To confirm the impact of the proposed inference, comparisons between the MCMC and VEM approaches should also take place at the group level. The most straightforward way would be to compare the results of random effect analyses (RFX) based on group-level Student t-test on averaged effects, the latter being computed either by a standard individual SPM analysis or by the two VEM and MCMC JDE approaches. In this direction, a preliminary study has been performed in [14] where group results based on JDE MCMC intra-subject analyses provide higher sensitivity than results based on GLM based intra-subject analyses. Ideally, the JDE framework could be extended to perform group-level analysis and yield group-level NRL maps as well as group-level HRFs. To break down the complexity, this extension could operate parcel-wisely by grouping subject-dependent data into group-level functionally homogeneous parcels. This procedure would result in a hierarchical mixed effect model and encode mean group-level values of NRLs and HRFs so that subject-specific NRL and HRF quantities would be modeled as fluctuations around theses means.

Such group-level validations would also shed the light on the impact of the used variational approximation in VEM. In fact, no preliminary spatial smoothing is used in the JDE approach in contrast to standard fMRI analyses where this smoothing helps retrieving clearer activation clusters. In this context, the used mean field approximation especially in the VE-Q step should help getting less noisy activation clusters compared to the MCMC approach. Eventually, akin to [23], the model used in our approach accounts for functional homogeneity at the parcel scale. These parcels are assumed to be an input of the proposed JDE procedure and can be a priori provided independently by any parcellation technique [26, 50]. In the present work, parcels have been extracted from functional features we obtained via a classical GLM processing assuming a canonical HRF for the entire brain. This assumption does not bias our HRF local model estimation since a large number of parcels is considered (600 parcels) with an average parcel size of 250 voxels.

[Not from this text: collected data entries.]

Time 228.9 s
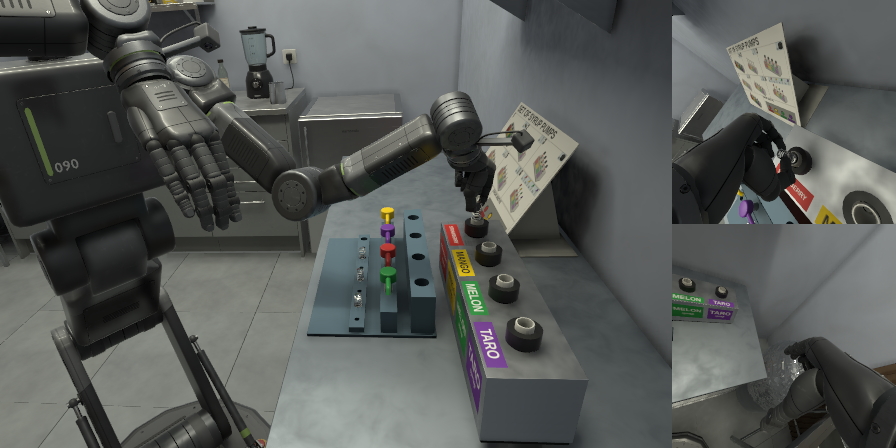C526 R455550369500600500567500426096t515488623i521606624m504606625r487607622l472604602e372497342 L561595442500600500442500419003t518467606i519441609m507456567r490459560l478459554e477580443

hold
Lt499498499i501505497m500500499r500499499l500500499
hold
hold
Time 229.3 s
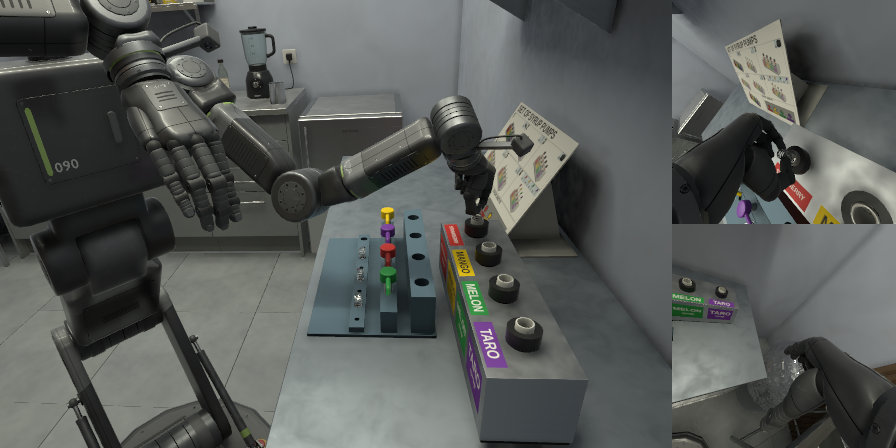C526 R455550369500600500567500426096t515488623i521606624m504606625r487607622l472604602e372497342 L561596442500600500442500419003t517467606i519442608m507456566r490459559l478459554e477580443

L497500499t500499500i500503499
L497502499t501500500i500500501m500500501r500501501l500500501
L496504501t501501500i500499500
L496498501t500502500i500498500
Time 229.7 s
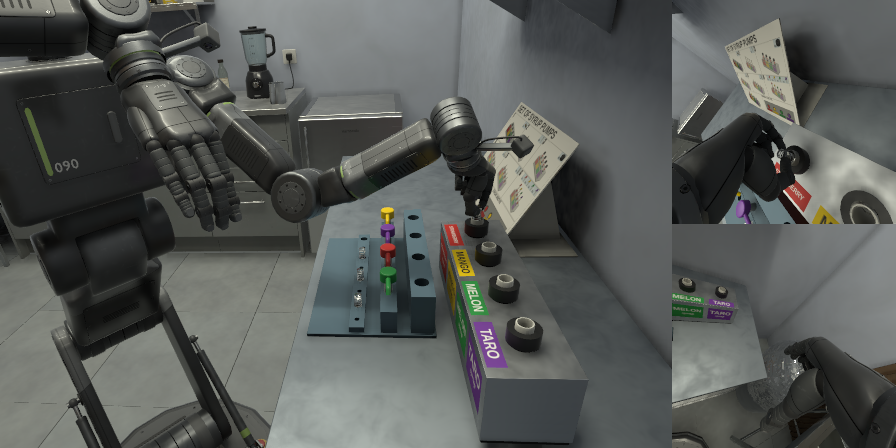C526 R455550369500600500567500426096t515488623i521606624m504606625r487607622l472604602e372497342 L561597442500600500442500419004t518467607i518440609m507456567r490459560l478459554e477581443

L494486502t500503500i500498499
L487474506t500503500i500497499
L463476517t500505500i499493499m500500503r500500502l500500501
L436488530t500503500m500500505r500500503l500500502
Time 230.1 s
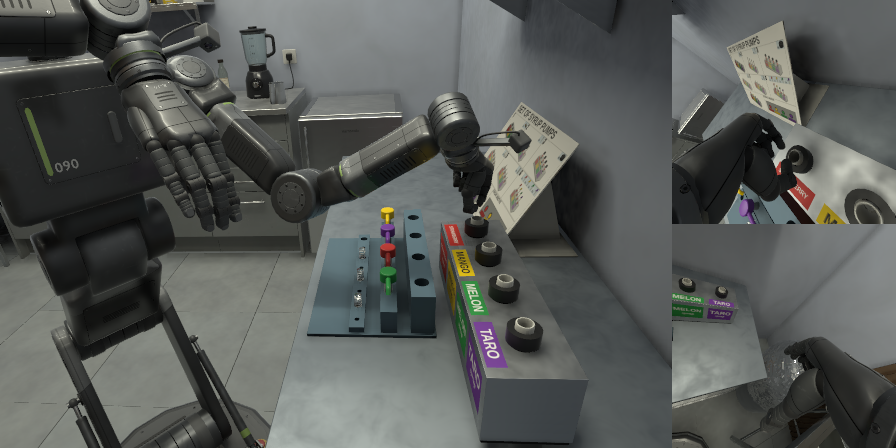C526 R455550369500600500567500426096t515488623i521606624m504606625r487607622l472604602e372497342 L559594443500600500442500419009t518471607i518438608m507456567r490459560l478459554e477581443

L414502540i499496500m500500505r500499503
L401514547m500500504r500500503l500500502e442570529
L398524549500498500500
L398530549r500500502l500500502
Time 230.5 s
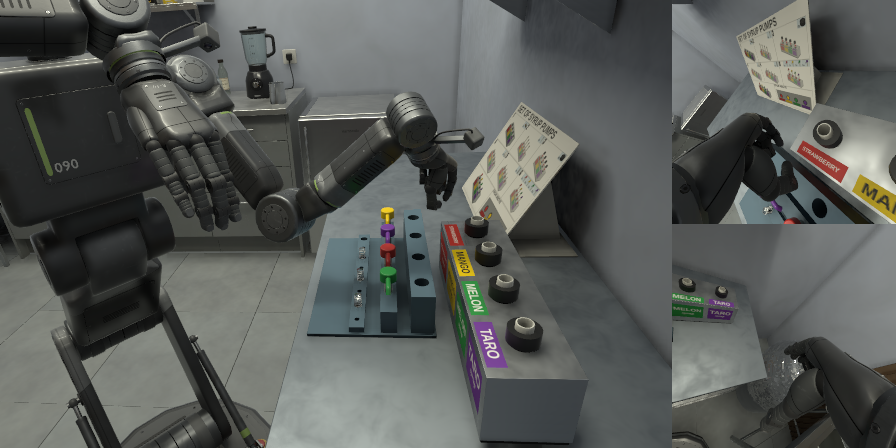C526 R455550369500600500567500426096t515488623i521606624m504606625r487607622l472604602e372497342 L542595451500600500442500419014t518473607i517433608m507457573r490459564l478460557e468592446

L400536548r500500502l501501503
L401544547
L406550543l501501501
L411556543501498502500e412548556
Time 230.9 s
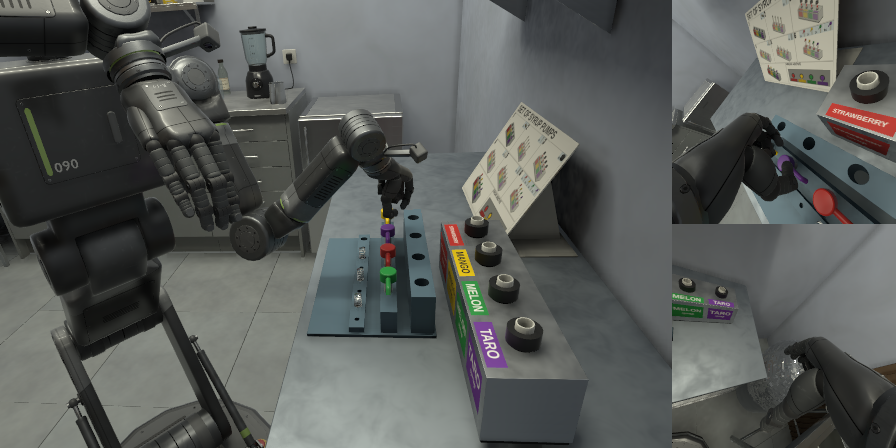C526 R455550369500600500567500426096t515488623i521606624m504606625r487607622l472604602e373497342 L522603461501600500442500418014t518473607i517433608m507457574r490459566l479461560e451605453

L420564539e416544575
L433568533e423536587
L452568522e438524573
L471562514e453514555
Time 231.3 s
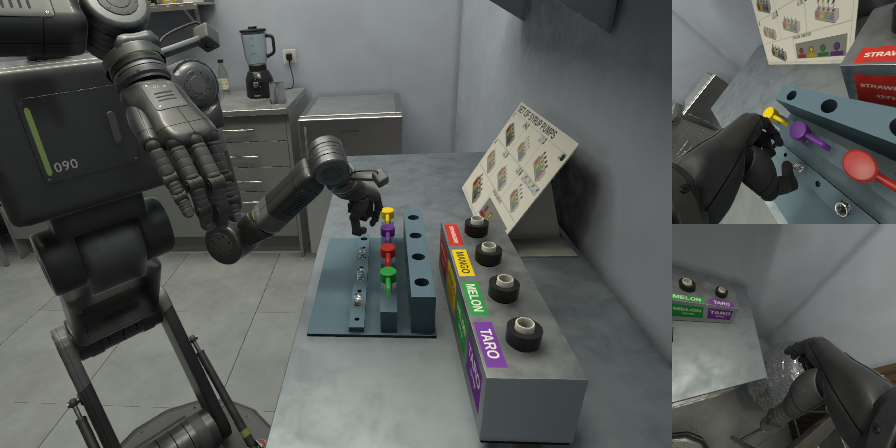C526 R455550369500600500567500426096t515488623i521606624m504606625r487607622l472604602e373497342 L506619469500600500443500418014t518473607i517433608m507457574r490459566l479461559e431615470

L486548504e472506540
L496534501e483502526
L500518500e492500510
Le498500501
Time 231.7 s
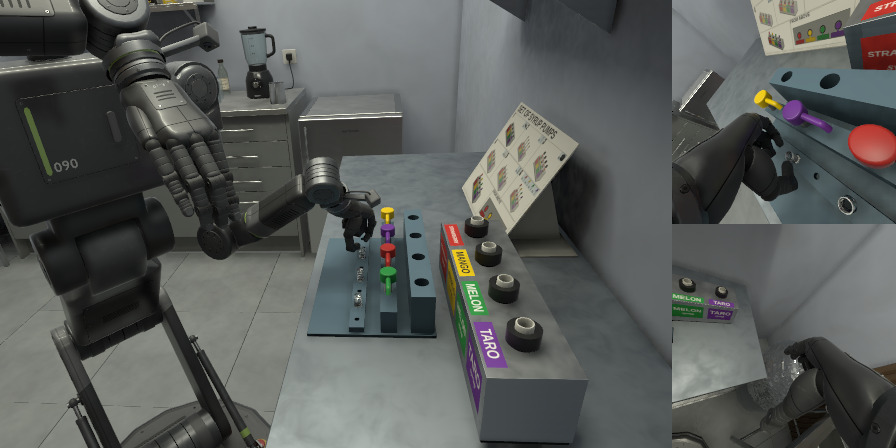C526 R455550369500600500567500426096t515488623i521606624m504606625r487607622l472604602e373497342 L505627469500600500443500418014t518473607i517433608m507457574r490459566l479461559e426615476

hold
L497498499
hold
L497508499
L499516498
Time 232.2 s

However, on real dataset, results may depend on the reliability of the used parcellation technique. A sensitivity analysis has been performed in [51] on real data and for MCMC JDE version, that assesses the reliability of this parcellation against a computationally heavier approach which tends, by randomly sampling the seed positions of the parcels, to identify the parcellation that retrieved the most significant activation maps. Still, it would be of interest to investigate the effect of the parcellation choice in the VEM context, and more generally to extend the present framework to incorporate an automatic online parcellation strategy to better fit the fMRI data while accounting for the HRF variability across regions, subjects, populations and experimental contexts. The current variational framework has the advantage to be easily augmented with parcel identification at the subject-level as an additional layer in the hierarchical model. Automatically identifying parcels raises a model selection problem in the sense of getting sparse parcellation (reduced number of parcels) which guarantees spatial variability in hemodynamic territories while enabling the reproducibility of parcel identification across fMRI datasets. More generally, a model selection approach can be easily carried out within the VEM implementation as variational approximations of standard information criteria based on penalised log-evidence can be efficiently used [52].